My dissertation project, which re-envisions avian evolution using a map-based metaphor, is viewable here (spring 2012)
This pdf is my contribution to Blituri: a group course project on the remediation of expression by changing writing technologies.
Diachronic Analysis of Writing Technologies (fall 2008)
This graphic, illustrating historical shifts in expression within different societies, was developed as a course assignment.
Walter Ong’s Orality and Literacy is an influential publication in the field of Texts and Technology. It explores the psychological, social, and expressive changes that occur as a result of changing writing technologies. Ong defines four stages in expression within societies: primary orality, scribal culture, print culture, and secondary orality (a mix of print and oral cultures arising from interactive electronic technologies).
This class assignment was to represent these shifts in a timeline form. While Ong primarily focuses on Western cultures in his book, I chose to incorporate developments in other regions into my graphic. Dates in the timeline are approximate. (Below is a snapshot of the timeline; for the entire file as a pdf, click here.)
Pacific island ecology conceptual models (2004-06)
The following conceptual models were created from 2004-2006 while I was employed by the National Park Service for the Inventory and Monitoring Program. These images can be found in the Pacific Island Network monitoring plan.
Anchialine pools are unique brackish-water ecosystems found in Hawaii. They are fed by both fresh and salty groundwater seeping through porous rock, and their water level fluctuates with the tides.
Anchialine pools provide habitat to several unique species of plants and animals, including threatened damselflies and shrimp. They are also an important traditional cultural resource, because they often provide the only reliable source of fresh water in dry, rocky coastal plains.
Today, these pools are threatened by polluted groundwater, coastal development, excessive pumping of groundwater, and invasive species which threaten their delicate ecological balance.
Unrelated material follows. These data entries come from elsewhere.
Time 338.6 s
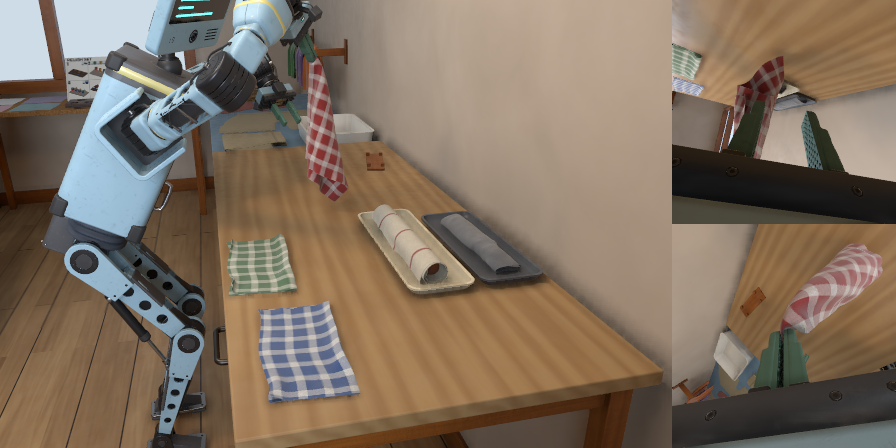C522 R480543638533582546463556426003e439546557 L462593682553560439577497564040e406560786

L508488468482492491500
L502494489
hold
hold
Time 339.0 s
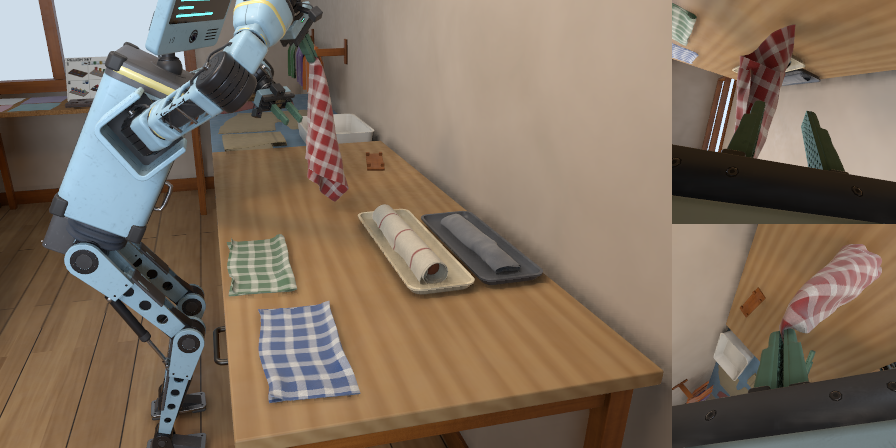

Damselflies and predation:
The aquatic larvae of native Hawaiian damselflies have evolved over millions of years to escape from native stream fish by swimming away from stream bottoms, where the native fish feed.
However, invasive introduced fish have different feeding strategies: when damselfly larvae try to escape them by swimming upward, the fish follow and eat them. This is one of the major reasons why damselflies are threatened in Hawaiian streams.
Pacific Island ecosystems:
Contrary to popular images of Pacific islands consisting of only sandy beaches or wet lowland forests, there is a huge diversity of climate and ecosystem types. The major factors that determine what types of ecosystem exist on an island are the island’s elevation and the direction that the rain-bringing trade winds come from.
This diagram shows the many types of ecosystems that can be found on Pacific islands. While not all islands have all ecosystems, the tallest islands of Hawaii and Maui have most of them.